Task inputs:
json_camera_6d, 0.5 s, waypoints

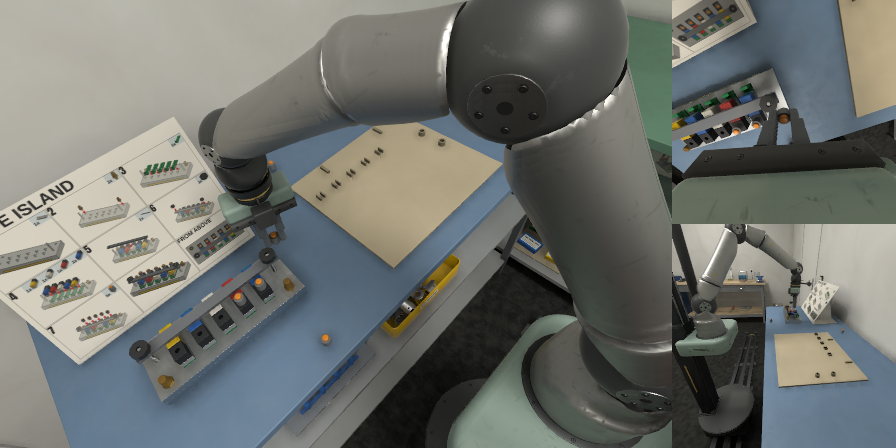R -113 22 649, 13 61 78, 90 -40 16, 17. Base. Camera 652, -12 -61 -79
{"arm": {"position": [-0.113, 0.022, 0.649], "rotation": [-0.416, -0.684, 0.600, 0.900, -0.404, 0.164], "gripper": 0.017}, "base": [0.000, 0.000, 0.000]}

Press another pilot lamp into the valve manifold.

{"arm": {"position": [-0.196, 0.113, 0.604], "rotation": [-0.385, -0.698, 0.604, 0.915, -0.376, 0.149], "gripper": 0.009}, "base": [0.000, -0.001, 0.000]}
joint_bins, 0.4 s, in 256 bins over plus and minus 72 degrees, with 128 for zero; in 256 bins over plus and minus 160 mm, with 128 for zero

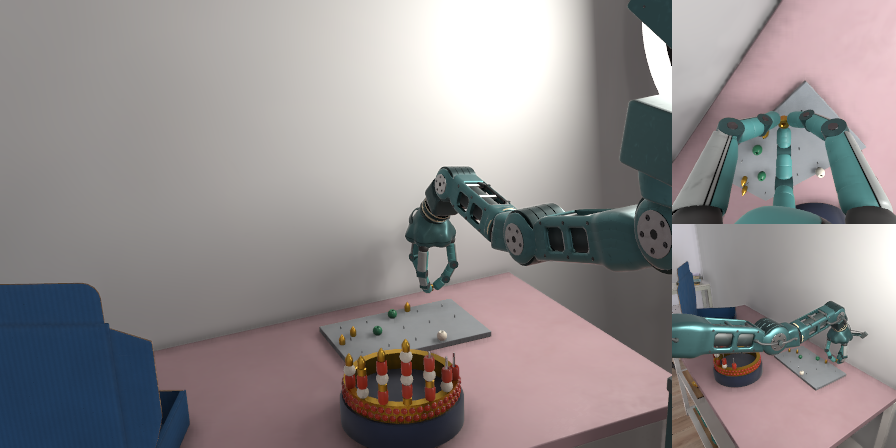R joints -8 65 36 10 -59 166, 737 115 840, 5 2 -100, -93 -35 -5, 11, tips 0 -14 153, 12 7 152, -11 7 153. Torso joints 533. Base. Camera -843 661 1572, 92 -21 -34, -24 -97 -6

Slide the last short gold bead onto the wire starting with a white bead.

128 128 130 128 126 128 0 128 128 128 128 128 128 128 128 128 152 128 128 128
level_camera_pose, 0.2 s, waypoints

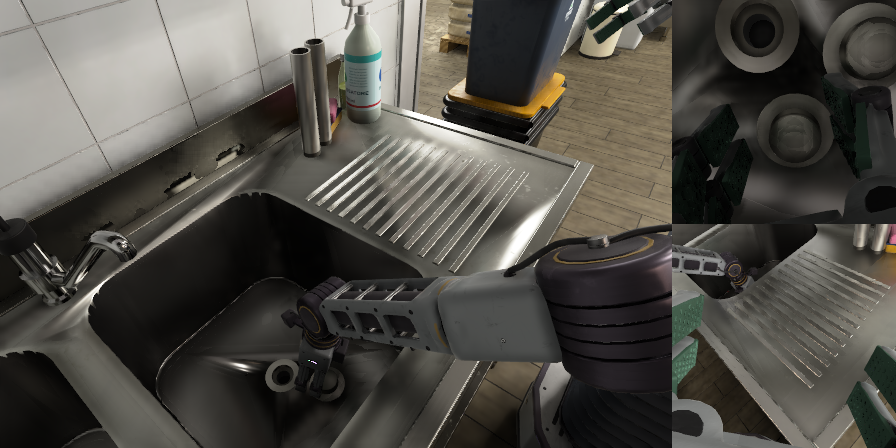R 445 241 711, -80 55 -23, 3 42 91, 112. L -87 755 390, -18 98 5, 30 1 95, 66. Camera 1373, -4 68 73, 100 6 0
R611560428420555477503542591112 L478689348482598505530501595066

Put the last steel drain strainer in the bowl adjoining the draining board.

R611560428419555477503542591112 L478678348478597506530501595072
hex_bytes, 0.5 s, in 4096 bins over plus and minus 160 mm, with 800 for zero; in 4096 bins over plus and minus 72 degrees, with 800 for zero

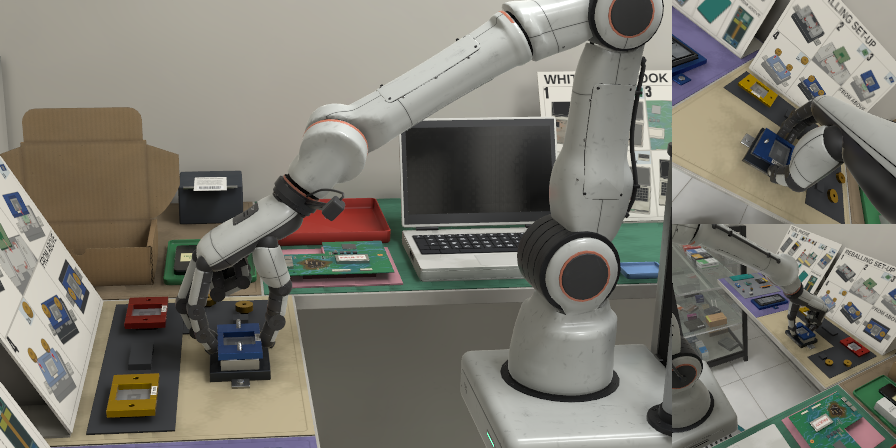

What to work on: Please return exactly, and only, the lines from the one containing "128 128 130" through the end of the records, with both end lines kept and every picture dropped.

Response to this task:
128 128 130 128 126 128 0 128 128 128 128 128 128 128 128 128 152 128 128 128
level_camera_pose, 0.2 s, waypoints

R 445 241 711, -80 55 -23, 3 42 91, 112. L -87 755 390, -18 98 5, 30 1 95, 66. Camera 1373, -4 68 73, 100 6 0
R611560428420555477503542591112 L478689348482598505530501595066

Put the last steel drain strainer in the bowl adjoining the draining board.

R611560428419555477503542591112 L478678348478597506530501595072
hex_bytes, 0.5 s, in 4096 bins over plus and minus 160 mm, with 800 for zero; in 4096 bins over plus and minus 72 degrees, with 800 for zero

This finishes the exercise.